SWIFT moves to consolidate role as gatekeeper of API standards

By Nash Riggins

The EU’s sweeping Payments Services Directive and the meteoric rise of open banking have created enormous potential for enterprising fintechs hoping to democratise markets with the help of open APIs.

Yet as incumbents continue to rollout publicly accessible APIs as part of their new regulatory obligations under PSD2, the incompatibility of those interfaces has become a major sticking point for developers operating across multiple regulatory jurisdictions. Global payments giant SWIFT has been working rapidly over recent months to offer developers a series of open API standards that can be applied across the globe – and this month, the organisation has taken another huge step to consolidate its desired role as the sector’s new standards gatekeeper.

On September 5, the body published its latest API standard for the pre-authorisation of funds, which is designed to help banks earmark purchase funds in advance so that future payment can always be guaranteed. This is the second set of open API standards SWIFT has published so far this year, with the body rolling out its ‘Pay Later’ standard in January to support customer use of traditional bank loan financing for the purchase of online goods.

In turn, SWIFT has effectively launched its own open API standards library – which is something many market participants have no doubt been craving since PSD2 came into effect.

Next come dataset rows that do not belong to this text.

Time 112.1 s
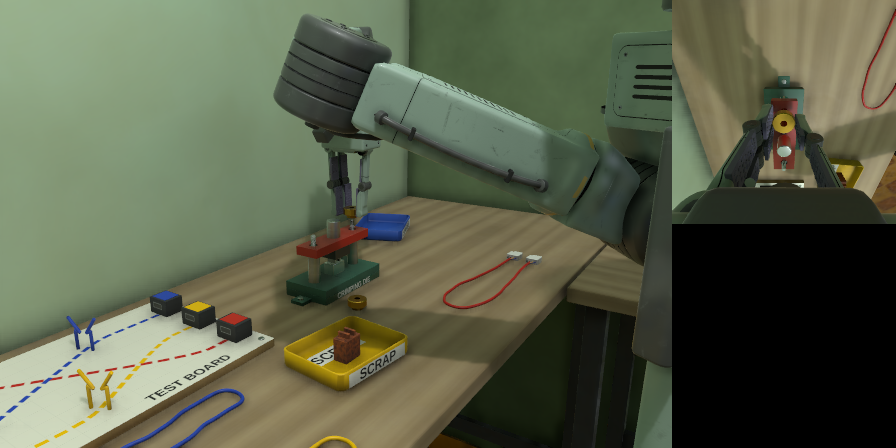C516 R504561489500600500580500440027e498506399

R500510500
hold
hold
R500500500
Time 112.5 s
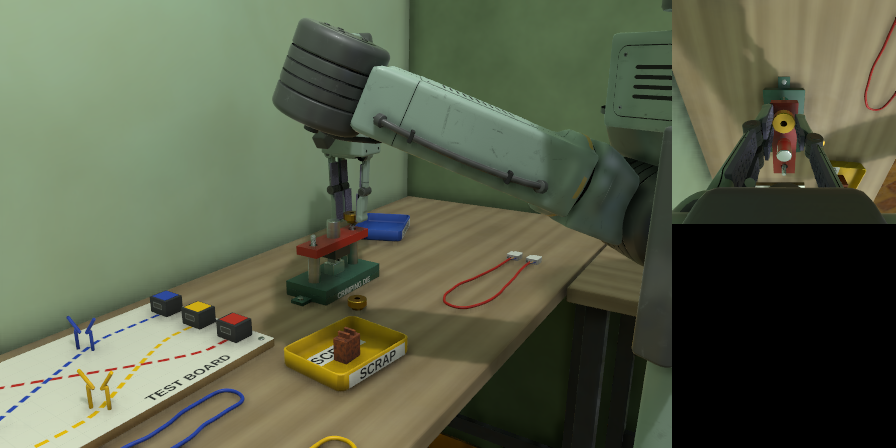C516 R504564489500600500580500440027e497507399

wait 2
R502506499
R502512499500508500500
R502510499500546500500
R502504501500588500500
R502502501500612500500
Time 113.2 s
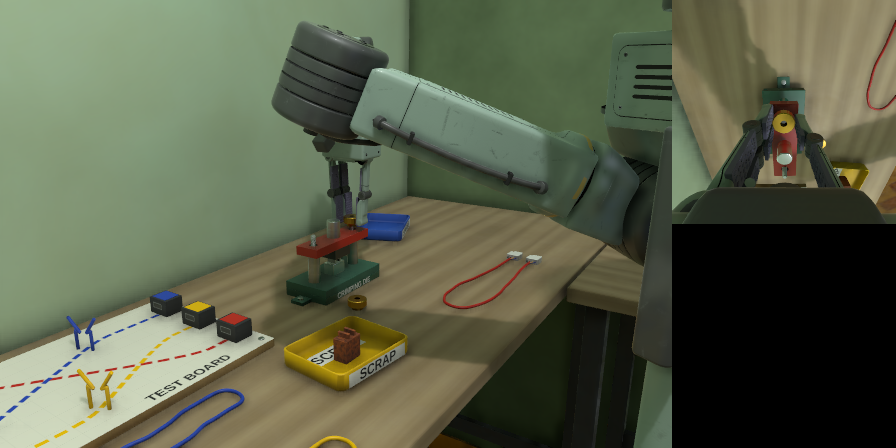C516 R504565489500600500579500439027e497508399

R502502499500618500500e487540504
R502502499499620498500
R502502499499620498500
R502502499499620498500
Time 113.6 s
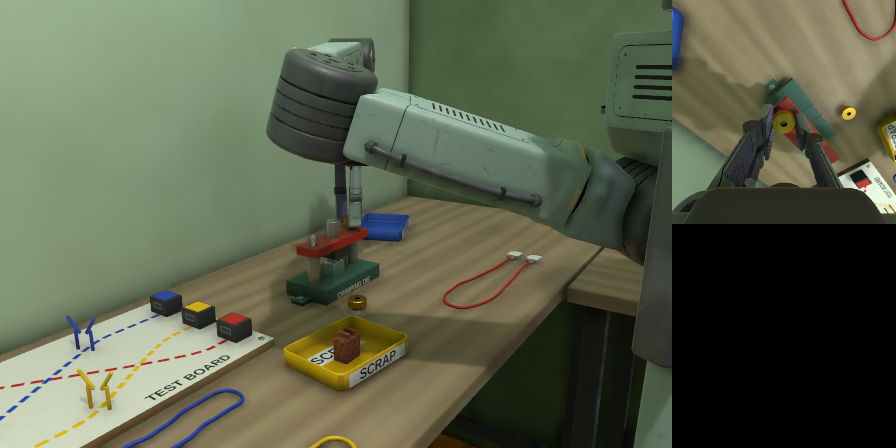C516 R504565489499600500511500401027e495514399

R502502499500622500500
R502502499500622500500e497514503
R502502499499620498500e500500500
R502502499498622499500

While each institution’s APIs are inevitably going to be different, overly distinctive architecture forces developers to bend over backwards in order to adapt bespoke data structures, security considerations and workflows for each individual interface so they can be applied to different products and platforms.

These alternating structures cost bootstrapped fintechs a lot of time and money, while simultaneously slowing the rate at which banks are able to leverage those third-party platforms and rollout new products and services with minimal investment. Bearing that in mind, it only makes sense for industry bodies to apply guidelines capable of both simplifying development for fintechs and also enabling regulators to better monitor use from a compliance point-of-view – but up until the introduction of SWIFT’s new standards in 2019, regulatory guidance has been unhelpfully localised.

The UK’s Competition and Markets Authority (CMA) has provided firms with the most comprehensive set of standards to date. Its Open Banking Implementation Entity launched the Open Banking Standard in January 2018, which covers everything from security profiles and customer service guidelines to directory specifications and dynamic client registration.

Domestic uptake has been pretty good, too. According to the CMA, the Open Banking Standard has already been implemented across 90 percent of the UK payments account market – and attempts to reel in standards goes much further afield than the EU.

The Monetary Authority of Singapore published its own API playbook years ago, the Hong Kong Monetary Authority issued an Open API Framework in July 2018 and bodies like Open Banking Nigeria and the Australian Competition and Consumer Commission are currently working to implement their own domestic standards for market participants operating in areas where PSD2 isn’t actually a legislative obligation.

We can already see that each country is developing their own formats and that sometimes individual banks are developing their own formats,” Hiroshi Kawagoe, General Manager of Transaction Business Planning Department at Sumitomo Mitsui Banking Corporation said in a statement following the introduction of SWIFT’s second standards release.

“This kind of fragmentation may not be ideal as the banking industry progressively opens up more advanced services through API.”

That’s why Swedbank’s Kirstine Nilsson argues the introduction of various standards is actually a step in the wrong direction, as it will ultimately lead to design disparities that perpetuate cross-border frictions – and she reckons SWIFT is the natural leader in order to help banks mitigate those frictions.

“The banking industry must come together for the benefit of the digital economy to standardise retail and wholesale banking APIs,” she said.

“Developers these days don’t want to do host connections or SFTP connections – APIs are the way forward and SWIFT is the perfect body to deliver global consistency.”